I think many on the topic fall into the fallacy of the first logician (“all black athletes are faster than white athletes”) while many are on the other side of the spectrum (“we can only infer that these particular 10 black men are faster than white athletes”), which while technically correct, is somewhat logically-pedantic and in the real world a bit useless. It seems to me that, in the real world, the truth is closer to the second logician’s statement.
No one doesn’t understand this. Everyone is perfectly aware that the designation black covers a broad swath of different peoples. That does not make it useless as an indicator.
I suggest you call Dr Schoepf and the rest of the scientific community to inform them that their efforts are useless. I’m sure they’d be happy to know.
Let me add further that this issue is only getting worse over time, as more blacks and whites are pairing up. Keep in mind that Obama is a rare 50/50 genetic split with one black parent and one white. In the vast majority of cases, when a white and black person produce a child in the US, the child is genetically more European than African, even if most of these children are going to “look black”.
If you want to study the genetics of Africa, you really should study Africans, not African-Americans. They may be an ethnic group, but they make a terrible subject for what geneticists consider a “population”. They are exactly the type of people you would want to avoid if you are trying to understand something about the genetics of people originating from certain geographic areas. Same thing for most people in Latin America.
I’m asking the degree which you think the reporters observations align not necessarily with self-reporting, but with the actual facts, if you were to give all those athletes genetic tests. The reason I ask is that you seem to want to discard a potential piece of evidence that the speed positions in the NFL are dominated by one race. If scientists tested all the athletes, we’d be able to determine that X% of the speed positions are held by Black athletes.

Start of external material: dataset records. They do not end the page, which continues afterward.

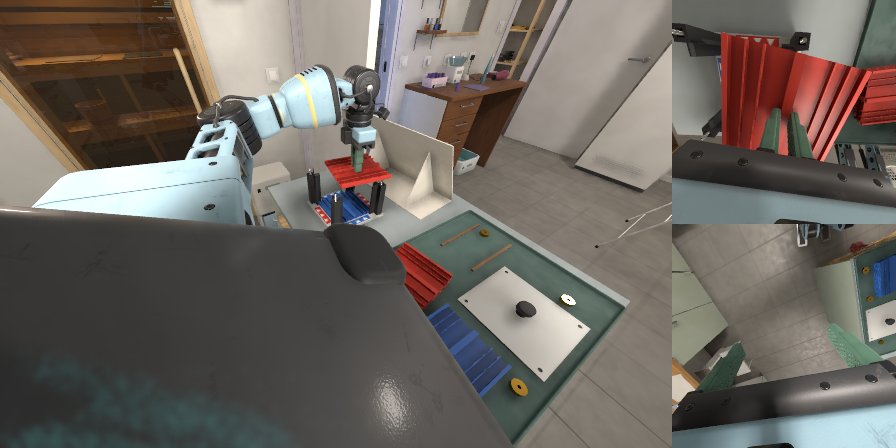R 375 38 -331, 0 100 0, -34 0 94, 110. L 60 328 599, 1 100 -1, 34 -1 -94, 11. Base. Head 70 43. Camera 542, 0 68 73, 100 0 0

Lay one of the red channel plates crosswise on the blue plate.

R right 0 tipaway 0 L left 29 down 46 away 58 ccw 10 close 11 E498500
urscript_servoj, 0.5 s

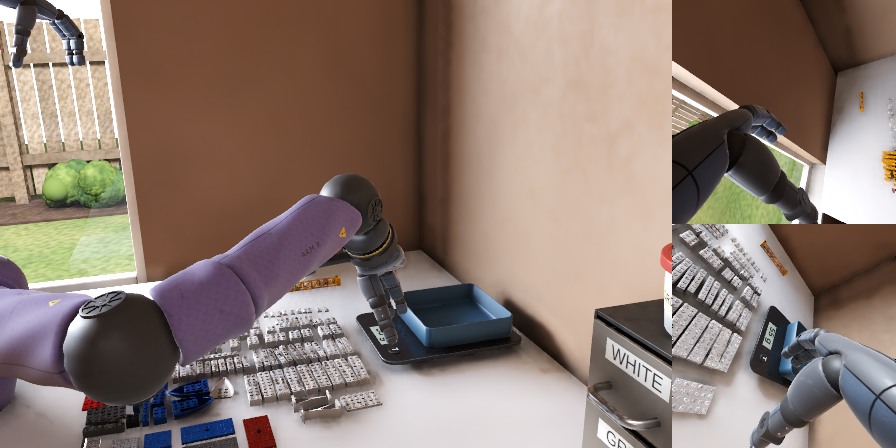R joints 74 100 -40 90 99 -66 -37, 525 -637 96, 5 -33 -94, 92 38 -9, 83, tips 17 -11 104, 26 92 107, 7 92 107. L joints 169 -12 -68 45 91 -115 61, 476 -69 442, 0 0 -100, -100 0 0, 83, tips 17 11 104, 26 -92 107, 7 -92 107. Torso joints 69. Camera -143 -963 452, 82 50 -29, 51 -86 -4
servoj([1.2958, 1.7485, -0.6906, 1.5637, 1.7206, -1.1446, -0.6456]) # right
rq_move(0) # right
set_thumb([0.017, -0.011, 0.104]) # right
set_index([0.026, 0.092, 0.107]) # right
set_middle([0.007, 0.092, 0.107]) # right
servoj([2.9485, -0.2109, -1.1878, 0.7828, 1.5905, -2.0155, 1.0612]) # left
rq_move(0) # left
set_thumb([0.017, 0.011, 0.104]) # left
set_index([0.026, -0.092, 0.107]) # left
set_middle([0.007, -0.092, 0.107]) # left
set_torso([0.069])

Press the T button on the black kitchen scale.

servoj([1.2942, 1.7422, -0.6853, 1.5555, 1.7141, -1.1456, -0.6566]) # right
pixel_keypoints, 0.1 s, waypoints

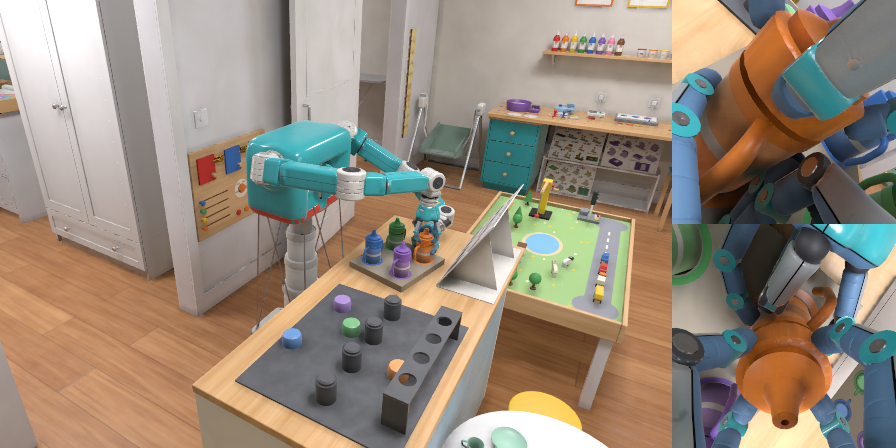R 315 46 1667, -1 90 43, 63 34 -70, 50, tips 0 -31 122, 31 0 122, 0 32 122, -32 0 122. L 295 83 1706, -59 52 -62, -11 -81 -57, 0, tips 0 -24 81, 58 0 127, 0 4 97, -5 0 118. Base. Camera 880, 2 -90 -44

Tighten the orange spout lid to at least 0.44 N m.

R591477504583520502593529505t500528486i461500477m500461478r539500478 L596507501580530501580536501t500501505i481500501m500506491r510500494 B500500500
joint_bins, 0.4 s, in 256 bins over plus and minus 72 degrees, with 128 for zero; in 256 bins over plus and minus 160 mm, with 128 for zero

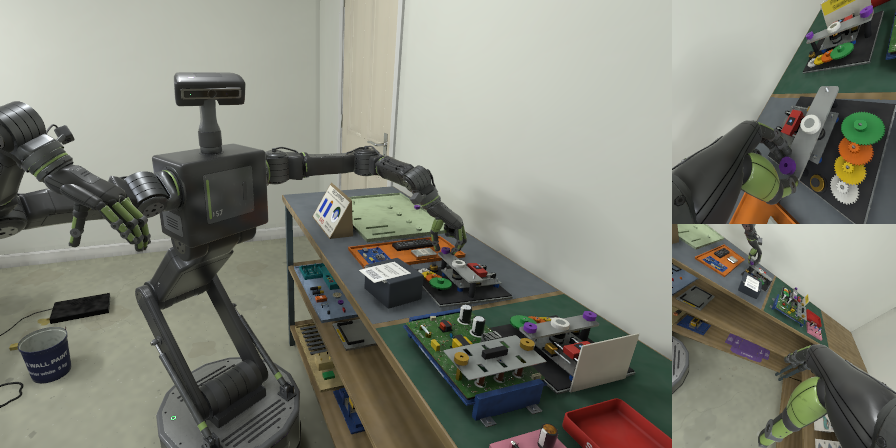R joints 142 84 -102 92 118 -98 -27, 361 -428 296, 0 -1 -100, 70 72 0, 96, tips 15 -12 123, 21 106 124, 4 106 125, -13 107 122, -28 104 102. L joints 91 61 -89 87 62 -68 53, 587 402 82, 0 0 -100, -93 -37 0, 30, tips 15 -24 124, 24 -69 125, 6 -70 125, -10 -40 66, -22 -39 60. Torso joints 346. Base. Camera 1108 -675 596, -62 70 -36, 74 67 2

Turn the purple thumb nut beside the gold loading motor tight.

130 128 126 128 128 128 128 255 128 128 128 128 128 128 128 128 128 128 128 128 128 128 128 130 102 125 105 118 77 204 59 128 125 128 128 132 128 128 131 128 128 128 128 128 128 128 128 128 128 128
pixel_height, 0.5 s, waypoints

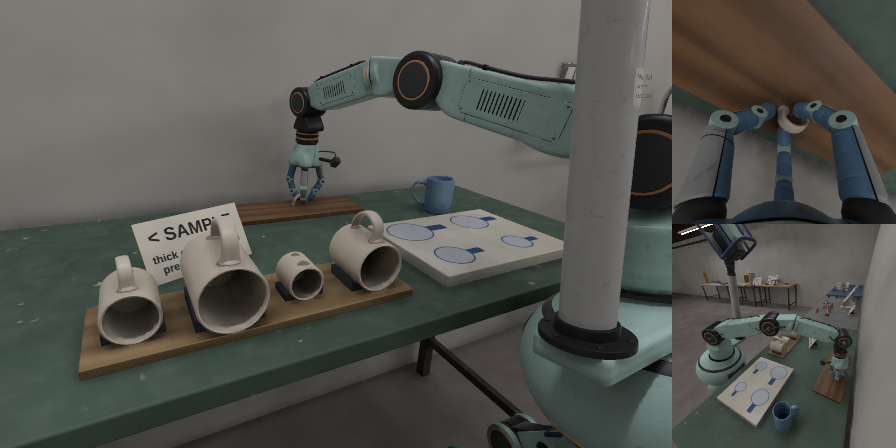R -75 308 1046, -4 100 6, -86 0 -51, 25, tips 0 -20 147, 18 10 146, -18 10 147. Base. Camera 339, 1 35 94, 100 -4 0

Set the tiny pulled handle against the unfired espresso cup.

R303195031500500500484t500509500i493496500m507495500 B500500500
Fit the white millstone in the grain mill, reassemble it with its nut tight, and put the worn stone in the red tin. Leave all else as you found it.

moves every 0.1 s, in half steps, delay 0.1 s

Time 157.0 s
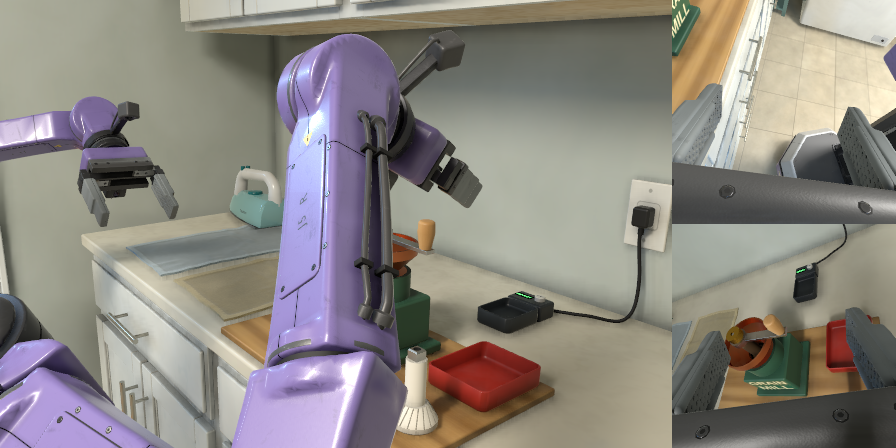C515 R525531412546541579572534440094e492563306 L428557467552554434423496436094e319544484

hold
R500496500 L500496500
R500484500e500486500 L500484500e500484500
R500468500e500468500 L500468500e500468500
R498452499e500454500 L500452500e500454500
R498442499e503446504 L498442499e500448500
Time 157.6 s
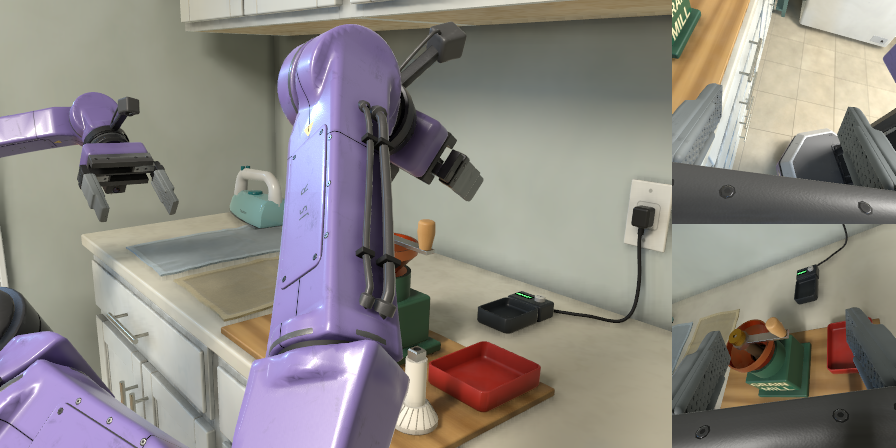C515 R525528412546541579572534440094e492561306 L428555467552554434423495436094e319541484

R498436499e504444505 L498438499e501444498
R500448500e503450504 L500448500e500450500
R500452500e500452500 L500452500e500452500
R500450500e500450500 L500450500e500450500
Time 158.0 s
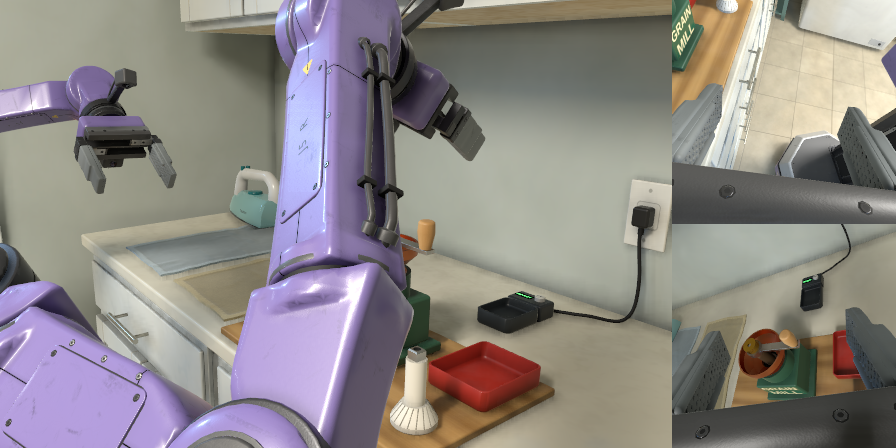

The reporter says it’s Y%. How much would you expect X to deviate from Y? And do you think that delta is large enough to reasonable discount the reporter’s observations?
Also, how well do you think you’d be able to do by making the same assessments the reporter did?
That doesn’t change the fact of whether or not there is a Black “speed gene”. It just makes it more difficult to see. The U.S. is a good place to look at this because you largely control for culture. I’d venture to say that more young whites grow up wanting to be NFL stars than young black kids, simply due to the greater numbers of whites. Yet, we have the results of the reporter’s observations.